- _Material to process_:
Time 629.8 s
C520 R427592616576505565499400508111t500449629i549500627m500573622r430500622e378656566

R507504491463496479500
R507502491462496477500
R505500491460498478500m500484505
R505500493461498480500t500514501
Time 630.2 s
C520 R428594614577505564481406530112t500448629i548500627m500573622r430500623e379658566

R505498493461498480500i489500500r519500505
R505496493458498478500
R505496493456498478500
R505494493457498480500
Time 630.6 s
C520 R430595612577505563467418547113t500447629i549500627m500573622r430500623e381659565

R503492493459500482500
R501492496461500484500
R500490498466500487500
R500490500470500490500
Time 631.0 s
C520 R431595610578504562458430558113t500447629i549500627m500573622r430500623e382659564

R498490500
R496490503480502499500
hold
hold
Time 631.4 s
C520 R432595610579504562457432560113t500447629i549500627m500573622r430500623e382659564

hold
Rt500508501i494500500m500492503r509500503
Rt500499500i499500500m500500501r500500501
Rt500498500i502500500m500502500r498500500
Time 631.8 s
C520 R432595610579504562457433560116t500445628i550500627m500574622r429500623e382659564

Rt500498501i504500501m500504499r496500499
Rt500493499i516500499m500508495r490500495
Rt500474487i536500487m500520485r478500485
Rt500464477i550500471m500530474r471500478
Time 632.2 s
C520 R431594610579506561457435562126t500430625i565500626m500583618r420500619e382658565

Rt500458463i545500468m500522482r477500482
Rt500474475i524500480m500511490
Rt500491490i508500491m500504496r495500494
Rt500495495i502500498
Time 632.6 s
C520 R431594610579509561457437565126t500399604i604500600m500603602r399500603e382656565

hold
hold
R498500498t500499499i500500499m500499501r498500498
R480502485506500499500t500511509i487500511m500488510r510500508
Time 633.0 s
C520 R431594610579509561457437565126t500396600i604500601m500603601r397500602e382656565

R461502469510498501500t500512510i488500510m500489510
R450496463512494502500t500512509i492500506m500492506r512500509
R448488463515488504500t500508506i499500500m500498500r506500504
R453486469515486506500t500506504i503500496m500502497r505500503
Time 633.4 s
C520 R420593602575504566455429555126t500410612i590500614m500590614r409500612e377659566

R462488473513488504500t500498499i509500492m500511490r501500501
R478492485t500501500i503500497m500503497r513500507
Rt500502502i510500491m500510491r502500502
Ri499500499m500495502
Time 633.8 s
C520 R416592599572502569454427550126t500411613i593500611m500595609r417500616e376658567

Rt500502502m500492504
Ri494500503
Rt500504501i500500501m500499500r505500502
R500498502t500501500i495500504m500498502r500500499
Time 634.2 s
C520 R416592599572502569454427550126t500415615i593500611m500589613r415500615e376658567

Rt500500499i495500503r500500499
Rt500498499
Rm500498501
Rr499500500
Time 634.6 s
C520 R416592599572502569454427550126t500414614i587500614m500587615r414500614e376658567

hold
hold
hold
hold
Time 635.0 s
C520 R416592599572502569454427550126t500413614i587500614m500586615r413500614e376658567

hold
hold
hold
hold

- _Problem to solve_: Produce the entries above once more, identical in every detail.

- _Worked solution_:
Time 629.8 s
C520 R427592616576505565499400508111t500449629i549500627m500573622r430500622e378656566

R507504491463496479500
R507502491462496477500
R505500491460498478500m500484505
R505500493461498480500t500514501
Time 630.2 s
C520 R428594614577505564481406530112t500448629i548500627m500573622r430500623e379658566

R505498493461498480500i489500500r519500505
R505496493458498478500
R505496493456498478500
R505494493457498480500
Time 630.6 s
C520 R430595612577505563467418547113t500447629i549500627m500573622r430500623e381659565

R503492493459500482500
R501492496461500484500
R500490498466500487500
R500490500470500490500
Time 631.0 s
C520 R431595610578504562458430558113t500447629i549500627m500573622r430500623e382659564

R498490500
R496490503480502499500
hold
hold
Time 631.4 s
C520 R432595610579504562457432560113t500447629i549500627m500573622r430500623e382659564

hold
Rt500508501i494500500m500492503r509500503
Rt500499500i499500500m500500501r500500501
Rt500498500i502500500m500502500r498500500
Time 631.8 s
C520 R432595610579504562457433560116t500445628i550500627m500574622r429500623e382659564

Rt500498501i504500501m500504499r496500499
Rt500493499i516500499m500508495r490500495
Rt500474487i536500487m500520485r478500485
Rt500464477i550500471m500530474r471500478
Time 632.2 s
C520 R431594610579506561457435562126t500430625i565500626m500583618r420500619e382658565

Rt500458463i545500468m500522482r477500482
Rt500474475i524500480m500511490
Rt500491490i508500491m500504496r495500494
Rt500495495i502500498
Time 632.6 s
C520 R431594610579509561457437565126t500399604i604500600m500603602r399500603e382656565

hold
hold
R498500498t500499499i500500499m500499501r498500498
R480502485506500499500t500511509i487500511m500488510r510500508
Time 633.0 s
C520 R431594610579509561457437565126t500396600i604500601m500603601r397500602e382656565

R461502469510498501500t500512510i488500510m500489510
R450496463512494502500t500512509i492500506m500492506r512500509
R448488463515488504500t500508506i499500500m500498500r506500504
R453486469515486506500t500506504i503500496m500502497r505500503
Time 633.4 s
C520 R420593602575504566455429555126t500410612i590500614m500590614r409500612e377659566

R462488473513488504500t500498499i509500492m500511490r501500501
R478492485t500501500i503500497m500503497r513500507
Rt500502502i510500491m500510491r502500502
Ri499500499m500495502
Time 633.8 s
C520 R416592599572502569454427550126t500411613i593500611m500595609r417500616e376658567

Rt500502502m500492504
Ri494500503
Rt500504501i500500501m500499500r505500502
R500498502t500501500i495500504m500498502r500500499
Time 634.2 s
C520 R416592599572502569454427550126t500415615i593500611m500589613r415500615e376658567

Rt500500499i495500503r500500499
Rt500498499
Rm500498501
Rr499500500
Time 634.6 s
C520 R416592599572502569454427550126t500414614i587500614m500587615r414500614e376658567

hold
hold
hold
hold
Time 635.0 s
C520 R416592599572502569454427550126t500413614i587500614m500586615r413500614e376658567

hold
hold
hold
hold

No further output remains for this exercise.